Real-World Case Study: Social Media Feed

A social platform normalized posts, likes, comments, and shares into separate tables. The home feed query joined 5 tables with aggregations, taking 2+ seconds at scale. The team added a feed_items denormalized table: one row per post with precomputed like_count, comment_count, share_count, and author_name. Triggers on each source table kept the feed current. Feed query latency dropped to 15ms.

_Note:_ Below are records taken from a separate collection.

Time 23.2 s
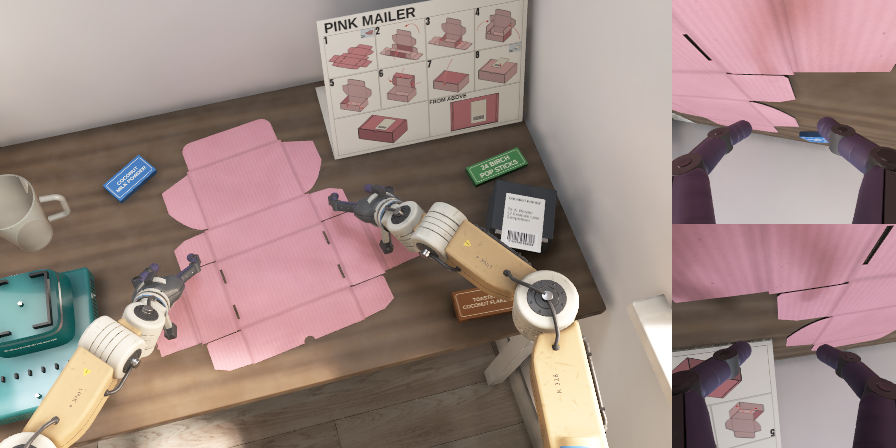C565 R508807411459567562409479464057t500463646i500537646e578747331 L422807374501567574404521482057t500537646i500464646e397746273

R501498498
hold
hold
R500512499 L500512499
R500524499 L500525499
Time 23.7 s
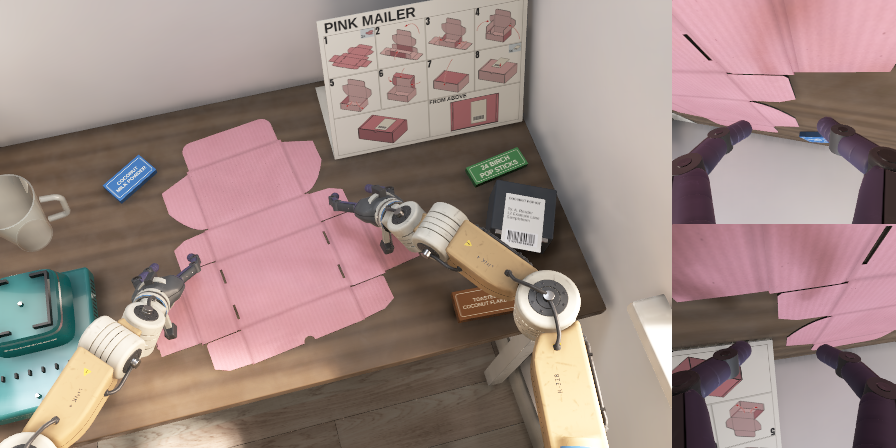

The consistency tax: 4 triggers, one maintenance job for orphan cleanup, and a monthly audit query to detect drift.

Source

PostgreSQL Materialized Views
Kleppmann, M. "Designing Data-Intensive Applications" (2017), Chapter 3
PostgreSQL Wiki: Materialized View Refresh Strategies

Process

Read the techniques and decision framework in this document.
Measure the actual query performance to confirm a denormalization need exists.
Apply the lightest denormalization technique that solves the measured problem, and implement the consistency mechanism.

Harness Integration

Type: knowledge -- this skill is a reference document, not a procedural workflow.
No tools or state -- consumed as context by other skills and agents.
related_skills: db-first-normal-form, db-second-normal-form, db-third-normal-form

Success Criteria

Denormalization is applied only to measured performance bottlenecks, not as a default design pattern.
Every denormalized copy has a documented consistency mechanism (trigger, application sync, or scheduled refresh).